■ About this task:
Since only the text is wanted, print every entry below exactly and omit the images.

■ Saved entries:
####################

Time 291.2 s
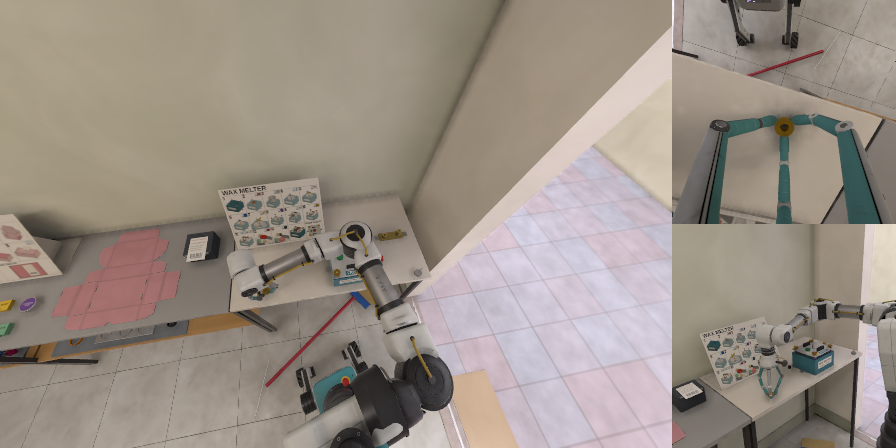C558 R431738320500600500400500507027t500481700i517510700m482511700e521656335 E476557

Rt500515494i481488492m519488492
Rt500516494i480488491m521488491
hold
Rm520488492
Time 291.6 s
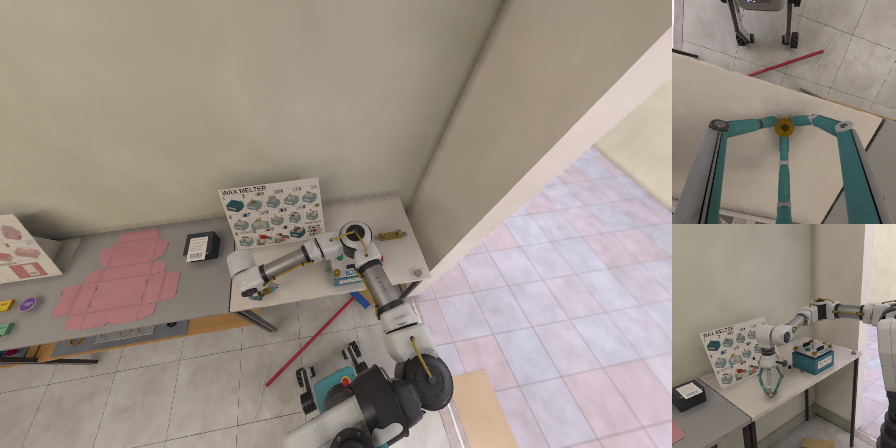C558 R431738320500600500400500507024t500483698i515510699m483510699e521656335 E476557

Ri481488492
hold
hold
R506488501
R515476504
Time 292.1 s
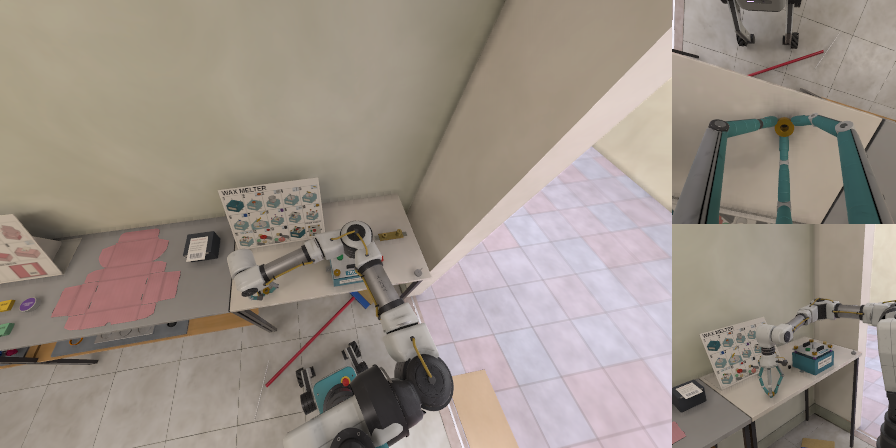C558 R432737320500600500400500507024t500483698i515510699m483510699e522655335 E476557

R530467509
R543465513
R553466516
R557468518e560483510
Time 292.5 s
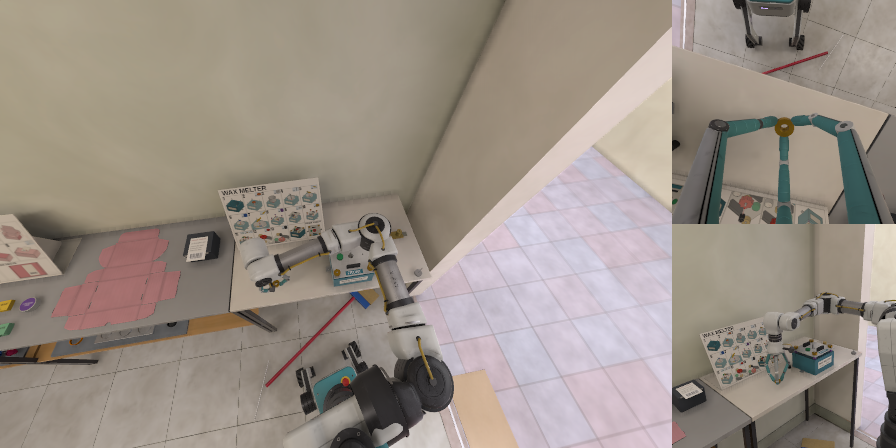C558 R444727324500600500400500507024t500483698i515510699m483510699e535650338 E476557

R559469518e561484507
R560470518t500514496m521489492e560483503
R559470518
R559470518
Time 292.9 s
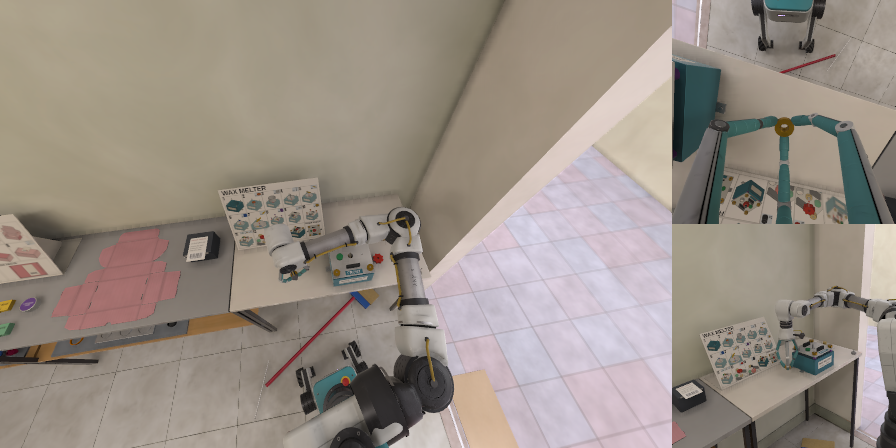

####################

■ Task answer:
Time 291.2 s
C558 R431738320500600500400500507027t500481700i517510700m482511700e521656335 E476557

Rt500515494i481488492m519488492
Rt500516494i480488491m521488491
hold
Rm520488492
Time 291.6 s
C558 R431738320500600500400500507024t500483698i515510699m483510699e521656335 E476557

Ri481488492
hold
hold
R506488501
R515476504
Time 292.1 s
C558 R432737320500600500400500507024t500483698i515510699m483510699e522655335 E476557

R530467509
R543465513
R553466516
R557468518e560483510
Time 292.5 s
C558 R444727324500600500400500507024t500483698i515510699m483510699e535650338 E476557

R559469518e561484507
R560470518t500514496m521489492e560483503
R559470518
R559470518
Time 292.9 s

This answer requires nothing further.